Книга История ислама. Том 3, 4. С основания до новейших времен, страница 102. Автор книги Август Мюллер

Разделитель для чтения книг в онлайн библиотеке

Онлайн книга «История ислама. Том 3, 4. С основания до новейших времен»

Cтраница 102

В то время как Аббас старался увеличить собственные хозяйственные силы народа, он во внешней торговой политике старался, по возможности, держаться вдали от превосходящих их силой европейских элементов, угрожающие успехи которых на почве Индии не укрылись от взгляда дальновидного повелителя. При входе в Персидский залив еще во времена падения Ак-Коюнлу и возникновения могущества Сефевидов, когда еще не могло быть речи о сильной государственной власти в Южной Персии, португальцы в 913 (1507) г. при великом Альфонсе де Альбукерке первые завладели островом Ормуз [342], уже в течение многих столетий имевшим собственных мелких князей, но платившим дань временным государям Кирмана; позднее англичане, французы и голландцы заложили фактории в Гамруне, лежащем против острова на самом материке. Несмотря на начинавшееся падение португальского могущества, цветущий Ормуз все еще был складочным местом первостепенной важности, и Аббаса это беспокоило как бельмо на глазу; поэтому он с хитростью опытного дипломата, с какой нелегко было бы тягаться европейцу, воспользовался завистливой конкуренцией англичан и португальцев, чтобы прогнать последних из их владений и разрушить этот богатый и важный для европейской торговли город (1031 = 1622 г.).

Однако, как один прекрасный английский писатель [343], не ослепленный национальными предрассудками, с справедливою горечью заметил, в этом случае близорукий эгоизм индийской компании только повредил ее собственным интересам: Аббас сумел так ловко ссылаться на условия заключенного договора, что, в конце концов, и англичанам ничего не оставалось, как смотреть на то, что собственная их фактория в Гамруне, которую им не позволили укрепить, также постепенно погибала, так как местные судебные места относились к ним недоброжелательно. Однако и Аббас в этом случае написал счет, не спросив хозяина. Персы не имеют никакого понятия о морском деле и обо всем, что с ним связано; шах, который торжественно переименовал Гамрун, долженствовавший, по его мнению, сделаться средоточием будущей заморской торговли, в Бендер-Аббас, «Гавань Аббаса», должен был убедиться, что его подданные совершенно не обладают силами заступить место европейцев.

Из всех отраслей человеческой деятельности торговля всего чувствительнее ко всякому вмешательству власти, вне ее стоящей, и недаром еще в наше время все купечество охватывает смертельный страх, когда какое-нибудь доброжелательное правительство хочет помочь ему иначе, чем путем создания новых путей сообщения, или же старается изменить условия его существования из любви к какому-нибудь прекрасному идеалу.

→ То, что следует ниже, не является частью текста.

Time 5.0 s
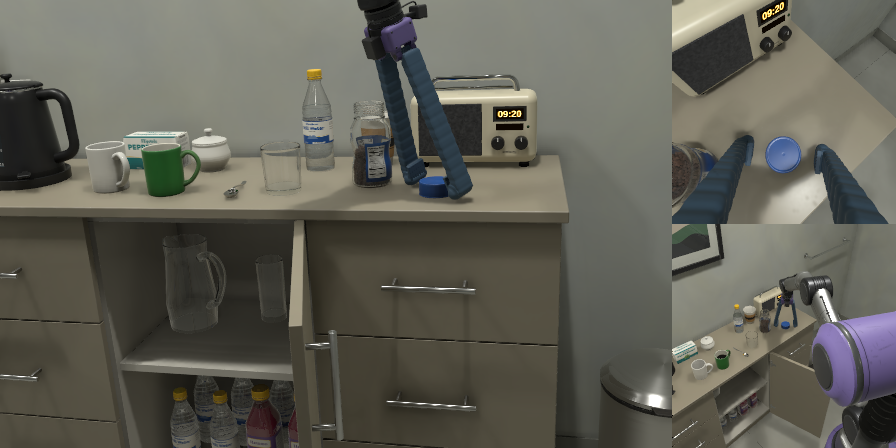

Однако, несмотря на эту неудачу, деятельность Аббаса Великого на пользу народного хозяйства все-таки принесла его народу много добра; еще до сих пор существуют некоторые из построенных им мостов и караван-сараев и способствуют тому, чтобы жалкие пути сношения теперешней Персии не заглохли окончательно. Конечно, восточный государь, отличавшийся таким могуществом, не мог ограничиться только такими общественными постройками: большая мечеть, зимний дворец «сорока колонн» (Чихель-Сутун), большой «четвертной сад» (Чихар-Баг, то есть парк с летним дворцом) и множество других зданий, которыми он украсил свою резиденцию Исфахан, хотя отчасти уже разрушились, и до сих пор еще свидетельствуют об эстетическом вкусе великого шаха и любви его к роскоши.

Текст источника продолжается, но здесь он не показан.